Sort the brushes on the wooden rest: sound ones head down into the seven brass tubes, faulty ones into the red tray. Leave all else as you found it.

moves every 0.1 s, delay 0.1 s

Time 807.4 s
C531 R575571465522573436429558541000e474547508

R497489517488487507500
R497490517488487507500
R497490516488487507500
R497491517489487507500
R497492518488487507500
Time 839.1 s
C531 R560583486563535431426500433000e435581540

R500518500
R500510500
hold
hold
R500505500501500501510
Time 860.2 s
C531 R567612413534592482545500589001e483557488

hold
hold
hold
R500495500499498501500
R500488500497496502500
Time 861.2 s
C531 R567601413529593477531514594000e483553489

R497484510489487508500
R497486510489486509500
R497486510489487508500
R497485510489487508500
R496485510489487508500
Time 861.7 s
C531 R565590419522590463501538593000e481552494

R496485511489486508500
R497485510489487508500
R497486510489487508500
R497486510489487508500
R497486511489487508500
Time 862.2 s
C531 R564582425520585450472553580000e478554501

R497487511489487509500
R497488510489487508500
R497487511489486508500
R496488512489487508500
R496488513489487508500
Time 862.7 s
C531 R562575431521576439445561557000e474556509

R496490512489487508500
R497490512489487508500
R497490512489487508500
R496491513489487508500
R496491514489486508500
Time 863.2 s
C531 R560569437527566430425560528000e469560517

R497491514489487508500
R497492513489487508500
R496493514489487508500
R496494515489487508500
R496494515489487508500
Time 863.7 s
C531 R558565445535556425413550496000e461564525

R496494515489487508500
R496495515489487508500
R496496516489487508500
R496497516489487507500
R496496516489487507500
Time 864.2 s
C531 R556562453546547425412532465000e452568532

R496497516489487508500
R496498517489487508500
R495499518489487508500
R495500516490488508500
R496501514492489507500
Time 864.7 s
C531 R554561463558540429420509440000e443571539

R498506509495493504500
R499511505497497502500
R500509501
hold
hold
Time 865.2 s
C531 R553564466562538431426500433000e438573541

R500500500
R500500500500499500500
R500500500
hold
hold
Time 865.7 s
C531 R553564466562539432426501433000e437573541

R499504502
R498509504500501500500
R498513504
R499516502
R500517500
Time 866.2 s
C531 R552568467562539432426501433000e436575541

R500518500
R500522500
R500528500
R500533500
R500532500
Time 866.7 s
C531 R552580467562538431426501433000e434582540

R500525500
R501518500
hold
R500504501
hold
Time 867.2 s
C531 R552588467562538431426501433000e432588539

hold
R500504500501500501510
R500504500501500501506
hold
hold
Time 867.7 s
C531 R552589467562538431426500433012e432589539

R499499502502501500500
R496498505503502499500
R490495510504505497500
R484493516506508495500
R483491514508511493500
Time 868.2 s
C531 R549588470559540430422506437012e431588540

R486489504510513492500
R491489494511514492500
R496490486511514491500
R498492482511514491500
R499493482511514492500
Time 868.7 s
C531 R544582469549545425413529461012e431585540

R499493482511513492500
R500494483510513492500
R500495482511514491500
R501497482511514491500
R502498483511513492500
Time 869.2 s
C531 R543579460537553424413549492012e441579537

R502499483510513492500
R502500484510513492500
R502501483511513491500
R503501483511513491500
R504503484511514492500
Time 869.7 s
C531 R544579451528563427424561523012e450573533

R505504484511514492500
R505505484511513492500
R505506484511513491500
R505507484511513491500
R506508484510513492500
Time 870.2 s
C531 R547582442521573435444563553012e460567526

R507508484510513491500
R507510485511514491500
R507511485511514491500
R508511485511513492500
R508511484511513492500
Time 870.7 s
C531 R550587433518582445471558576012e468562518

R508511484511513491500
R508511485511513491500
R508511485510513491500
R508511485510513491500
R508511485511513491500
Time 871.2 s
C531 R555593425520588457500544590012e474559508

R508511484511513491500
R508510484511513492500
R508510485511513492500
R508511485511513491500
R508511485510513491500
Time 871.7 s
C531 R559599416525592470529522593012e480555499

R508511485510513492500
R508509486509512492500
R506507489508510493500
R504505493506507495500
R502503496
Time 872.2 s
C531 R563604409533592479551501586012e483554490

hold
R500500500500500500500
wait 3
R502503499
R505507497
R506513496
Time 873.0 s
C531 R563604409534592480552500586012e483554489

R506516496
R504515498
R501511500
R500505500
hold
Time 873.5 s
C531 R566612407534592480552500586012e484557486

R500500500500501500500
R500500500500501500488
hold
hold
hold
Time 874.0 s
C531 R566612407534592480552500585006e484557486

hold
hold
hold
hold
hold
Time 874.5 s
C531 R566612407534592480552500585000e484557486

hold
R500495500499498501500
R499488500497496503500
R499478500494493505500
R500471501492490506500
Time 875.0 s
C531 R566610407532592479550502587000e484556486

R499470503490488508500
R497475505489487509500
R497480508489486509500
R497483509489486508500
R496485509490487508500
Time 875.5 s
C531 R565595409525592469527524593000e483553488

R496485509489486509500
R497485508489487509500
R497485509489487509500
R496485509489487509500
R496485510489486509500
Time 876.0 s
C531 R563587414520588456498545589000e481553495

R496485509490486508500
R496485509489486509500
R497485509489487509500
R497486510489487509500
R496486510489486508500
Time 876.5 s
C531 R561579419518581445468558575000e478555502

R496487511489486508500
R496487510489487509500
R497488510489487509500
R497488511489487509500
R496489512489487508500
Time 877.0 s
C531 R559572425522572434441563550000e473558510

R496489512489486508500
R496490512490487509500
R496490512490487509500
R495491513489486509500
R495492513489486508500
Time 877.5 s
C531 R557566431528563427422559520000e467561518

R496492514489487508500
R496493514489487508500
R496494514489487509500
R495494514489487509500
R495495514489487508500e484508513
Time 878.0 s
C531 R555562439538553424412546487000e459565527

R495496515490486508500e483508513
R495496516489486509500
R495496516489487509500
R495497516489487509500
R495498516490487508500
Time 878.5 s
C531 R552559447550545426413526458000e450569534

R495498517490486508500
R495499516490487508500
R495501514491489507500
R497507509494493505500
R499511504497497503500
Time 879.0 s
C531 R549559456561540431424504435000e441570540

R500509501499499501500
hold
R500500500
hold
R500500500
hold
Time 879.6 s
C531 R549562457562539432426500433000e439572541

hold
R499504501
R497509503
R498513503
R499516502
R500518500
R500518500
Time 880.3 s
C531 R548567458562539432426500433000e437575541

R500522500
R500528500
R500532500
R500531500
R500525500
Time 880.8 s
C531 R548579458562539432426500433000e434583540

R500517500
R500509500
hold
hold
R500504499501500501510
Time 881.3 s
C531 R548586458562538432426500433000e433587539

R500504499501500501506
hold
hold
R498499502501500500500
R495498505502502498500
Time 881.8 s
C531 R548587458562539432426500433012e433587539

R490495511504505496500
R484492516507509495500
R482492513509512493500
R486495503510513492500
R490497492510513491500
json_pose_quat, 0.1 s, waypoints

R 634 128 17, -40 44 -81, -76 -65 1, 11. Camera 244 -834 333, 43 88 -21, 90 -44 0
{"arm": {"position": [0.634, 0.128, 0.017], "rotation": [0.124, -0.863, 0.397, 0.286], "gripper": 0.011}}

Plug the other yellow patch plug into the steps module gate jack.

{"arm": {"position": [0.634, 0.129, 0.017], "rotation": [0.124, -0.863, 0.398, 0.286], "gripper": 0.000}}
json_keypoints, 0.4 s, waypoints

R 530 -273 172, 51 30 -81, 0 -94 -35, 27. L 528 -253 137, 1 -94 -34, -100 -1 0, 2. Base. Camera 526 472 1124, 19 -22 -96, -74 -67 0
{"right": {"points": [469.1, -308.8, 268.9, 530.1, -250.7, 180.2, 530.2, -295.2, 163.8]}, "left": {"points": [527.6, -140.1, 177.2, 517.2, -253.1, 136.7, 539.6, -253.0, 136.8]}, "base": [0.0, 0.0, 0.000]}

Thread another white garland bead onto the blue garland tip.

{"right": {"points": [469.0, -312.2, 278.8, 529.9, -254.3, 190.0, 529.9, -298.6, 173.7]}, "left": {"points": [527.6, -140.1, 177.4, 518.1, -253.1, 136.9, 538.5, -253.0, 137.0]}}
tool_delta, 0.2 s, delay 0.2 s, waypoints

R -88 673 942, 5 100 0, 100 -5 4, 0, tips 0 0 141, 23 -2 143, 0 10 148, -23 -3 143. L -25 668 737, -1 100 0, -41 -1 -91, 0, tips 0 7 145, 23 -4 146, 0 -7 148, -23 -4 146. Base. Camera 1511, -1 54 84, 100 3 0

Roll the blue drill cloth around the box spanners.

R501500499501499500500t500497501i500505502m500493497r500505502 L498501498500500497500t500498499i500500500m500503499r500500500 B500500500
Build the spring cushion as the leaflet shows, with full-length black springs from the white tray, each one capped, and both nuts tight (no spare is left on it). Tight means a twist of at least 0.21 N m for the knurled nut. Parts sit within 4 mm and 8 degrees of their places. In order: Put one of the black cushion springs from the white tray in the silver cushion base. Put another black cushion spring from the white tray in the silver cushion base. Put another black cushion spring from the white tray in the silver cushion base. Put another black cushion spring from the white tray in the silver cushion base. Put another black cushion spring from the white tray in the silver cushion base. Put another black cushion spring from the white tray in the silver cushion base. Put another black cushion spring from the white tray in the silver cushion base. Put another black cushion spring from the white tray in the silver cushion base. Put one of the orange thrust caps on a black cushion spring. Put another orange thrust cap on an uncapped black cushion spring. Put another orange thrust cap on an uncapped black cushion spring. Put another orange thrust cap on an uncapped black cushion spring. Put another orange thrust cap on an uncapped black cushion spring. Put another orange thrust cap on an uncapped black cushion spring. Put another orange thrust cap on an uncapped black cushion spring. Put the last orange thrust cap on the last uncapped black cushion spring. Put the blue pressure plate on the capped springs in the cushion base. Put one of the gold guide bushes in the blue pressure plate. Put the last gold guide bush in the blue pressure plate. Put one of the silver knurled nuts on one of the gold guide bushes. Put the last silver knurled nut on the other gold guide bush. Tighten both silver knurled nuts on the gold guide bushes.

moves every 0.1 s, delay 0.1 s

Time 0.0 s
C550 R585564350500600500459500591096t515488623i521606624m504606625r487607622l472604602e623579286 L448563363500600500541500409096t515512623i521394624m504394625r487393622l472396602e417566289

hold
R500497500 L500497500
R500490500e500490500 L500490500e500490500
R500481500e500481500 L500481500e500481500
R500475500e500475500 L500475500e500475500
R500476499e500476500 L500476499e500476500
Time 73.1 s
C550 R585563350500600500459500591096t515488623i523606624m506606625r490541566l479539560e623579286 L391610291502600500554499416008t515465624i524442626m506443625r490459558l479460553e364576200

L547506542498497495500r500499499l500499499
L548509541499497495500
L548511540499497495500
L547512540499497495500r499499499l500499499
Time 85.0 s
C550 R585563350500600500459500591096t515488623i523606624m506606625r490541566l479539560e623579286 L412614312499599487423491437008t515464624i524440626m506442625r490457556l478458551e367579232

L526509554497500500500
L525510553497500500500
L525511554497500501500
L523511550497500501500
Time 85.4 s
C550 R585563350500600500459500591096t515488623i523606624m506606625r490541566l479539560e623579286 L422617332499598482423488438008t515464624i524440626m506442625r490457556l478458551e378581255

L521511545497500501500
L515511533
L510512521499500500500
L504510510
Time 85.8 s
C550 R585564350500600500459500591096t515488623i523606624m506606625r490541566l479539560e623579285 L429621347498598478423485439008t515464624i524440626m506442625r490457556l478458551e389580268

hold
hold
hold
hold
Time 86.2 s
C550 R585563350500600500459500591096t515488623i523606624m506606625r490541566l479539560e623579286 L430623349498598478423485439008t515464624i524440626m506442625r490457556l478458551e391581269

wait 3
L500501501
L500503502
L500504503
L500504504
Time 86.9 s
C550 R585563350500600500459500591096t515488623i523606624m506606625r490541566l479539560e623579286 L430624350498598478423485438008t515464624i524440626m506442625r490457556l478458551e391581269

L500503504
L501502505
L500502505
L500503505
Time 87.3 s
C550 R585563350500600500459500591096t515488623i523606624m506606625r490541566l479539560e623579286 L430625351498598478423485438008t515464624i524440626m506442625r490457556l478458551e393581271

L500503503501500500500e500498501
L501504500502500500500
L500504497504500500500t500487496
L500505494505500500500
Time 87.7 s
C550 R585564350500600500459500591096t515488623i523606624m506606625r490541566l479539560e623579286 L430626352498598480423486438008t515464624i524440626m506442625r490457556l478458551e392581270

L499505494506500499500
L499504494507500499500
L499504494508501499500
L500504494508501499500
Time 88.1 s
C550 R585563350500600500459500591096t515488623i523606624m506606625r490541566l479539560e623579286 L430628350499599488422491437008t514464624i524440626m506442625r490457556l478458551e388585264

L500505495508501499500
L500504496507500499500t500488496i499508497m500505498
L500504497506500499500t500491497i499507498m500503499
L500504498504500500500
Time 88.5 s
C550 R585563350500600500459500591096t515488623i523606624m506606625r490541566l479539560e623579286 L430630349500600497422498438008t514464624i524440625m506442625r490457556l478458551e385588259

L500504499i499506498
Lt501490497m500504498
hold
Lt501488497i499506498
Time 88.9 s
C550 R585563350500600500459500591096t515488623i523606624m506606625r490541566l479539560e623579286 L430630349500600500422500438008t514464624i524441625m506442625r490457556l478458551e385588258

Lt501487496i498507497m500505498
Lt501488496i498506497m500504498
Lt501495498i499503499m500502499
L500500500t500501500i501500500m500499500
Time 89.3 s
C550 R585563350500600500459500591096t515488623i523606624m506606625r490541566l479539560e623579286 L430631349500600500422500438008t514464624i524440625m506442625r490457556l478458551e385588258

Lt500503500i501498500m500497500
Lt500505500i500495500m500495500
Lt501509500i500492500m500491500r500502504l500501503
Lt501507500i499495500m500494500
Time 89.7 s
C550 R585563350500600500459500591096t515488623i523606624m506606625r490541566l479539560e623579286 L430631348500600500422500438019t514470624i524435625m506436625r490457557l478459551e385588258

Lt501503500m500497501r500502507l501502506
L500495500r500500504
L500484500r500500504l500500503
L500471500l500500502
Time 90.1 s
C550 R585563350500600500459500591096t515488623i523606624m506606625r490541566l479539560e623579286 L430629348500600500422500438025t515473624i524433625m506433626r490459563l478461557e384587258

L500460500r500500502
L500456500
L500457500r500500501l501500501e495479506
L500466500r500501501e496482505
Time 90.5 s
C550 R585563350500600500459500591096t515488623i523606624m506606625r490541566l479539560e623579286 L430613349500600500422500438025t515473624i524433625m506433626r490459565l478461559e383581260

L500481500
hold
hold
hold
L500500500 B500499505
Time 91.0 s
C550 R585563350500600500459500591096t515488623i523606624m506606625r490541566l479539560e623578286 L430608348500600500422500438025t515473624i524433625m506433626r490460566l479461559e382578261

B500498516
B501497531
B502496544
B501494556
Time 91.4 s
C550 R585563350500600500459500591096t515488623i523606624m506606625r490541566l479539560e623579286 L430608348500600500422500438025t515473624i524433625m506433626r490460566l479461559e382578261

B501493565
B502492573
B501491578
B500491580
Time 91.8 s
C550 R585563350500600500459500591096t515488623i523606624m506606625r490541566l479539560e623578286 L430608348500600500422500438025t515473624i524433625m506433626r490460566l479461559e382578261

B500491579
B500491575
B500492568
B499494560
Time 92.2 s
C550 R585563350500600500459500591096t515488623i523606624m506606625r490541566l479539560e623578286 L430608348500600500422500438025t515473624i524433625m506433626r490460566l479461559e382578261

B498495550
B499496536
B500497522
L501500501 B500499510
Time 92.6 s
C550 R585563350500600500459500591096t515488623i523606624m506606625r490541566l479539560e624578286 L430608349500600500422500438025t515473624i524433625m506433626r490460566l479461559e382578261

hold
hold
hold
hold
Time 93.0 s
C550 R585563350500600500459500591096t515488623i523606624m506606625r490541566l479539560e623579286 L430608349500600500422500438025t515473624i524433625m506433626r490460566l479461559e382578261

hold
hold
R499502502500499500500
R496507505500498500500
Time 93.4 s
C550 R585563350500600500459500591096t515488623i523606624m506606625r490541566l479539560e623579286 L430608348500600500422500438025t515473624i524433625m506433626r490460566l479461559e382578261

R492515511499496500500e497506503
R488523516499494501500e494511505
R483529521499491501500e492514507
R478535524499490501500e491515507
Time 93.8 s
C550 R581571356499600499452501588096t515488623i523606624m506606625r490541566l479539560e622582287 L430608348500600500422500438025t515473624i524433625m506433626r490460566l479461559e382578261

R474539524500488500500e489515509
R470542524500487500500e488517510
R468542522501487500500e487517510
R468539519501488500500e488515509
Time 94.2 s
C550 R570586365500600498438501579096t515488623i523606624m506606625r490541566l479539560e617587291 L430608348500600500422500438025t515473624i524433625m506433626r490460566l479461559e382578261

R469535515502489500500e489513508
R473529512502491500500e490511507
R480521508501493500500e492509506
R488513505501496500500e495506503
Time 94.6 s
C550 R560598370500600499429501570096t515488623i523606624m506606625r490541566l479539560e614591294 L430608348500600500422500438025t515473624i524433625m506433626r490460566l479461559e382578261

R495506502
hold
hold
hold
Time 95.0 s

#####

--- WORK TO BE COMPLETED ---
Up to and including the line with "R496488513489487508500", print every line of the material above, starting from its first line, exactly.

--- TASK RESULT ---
Sort the brushes on the wooden rest: sound ones head down into the seven brass tubes, faulty ones into the red tray. Leave all else as you found it.

moves every 0.1 s, delay 0.1 s

Time 807.4 s
C531 R575571465522573436429558541000e474547508

R497489517488487507500
R497490517488487507500
R497490516488487507500
R497491517489487507500
R497492518488487507500
Time 839.1 s
C531 R560583486563535431426500433000e435581540

R500518500
R500510500
hold
hold
R500505500501500501510
Time 860.2 s
C531 R567612413534592482545500589001e483557488

hold
hold
hold
R500495500499498501500
R500488500497496502500
Time 861.2 s
C531 R567601413529593477531514594000e483553489

R497484510489487508500
R497486510489486509500
R497486510489487508500
R497485510489487508500
R496485510489487508500
Time 861.7 s
C531 R565590419522590463501538593000e481552494

R496485511489486508500
R497485510489487508500
R497486510489487508500
R497486510489487508500
R497486511489487508500
Time 862.2 s
C531 R564582425520585450472553580000e478554501

R497487511489487509500
R497488510489487508500
R497487511489486508500
R496488512489487508500
R496488513489487508500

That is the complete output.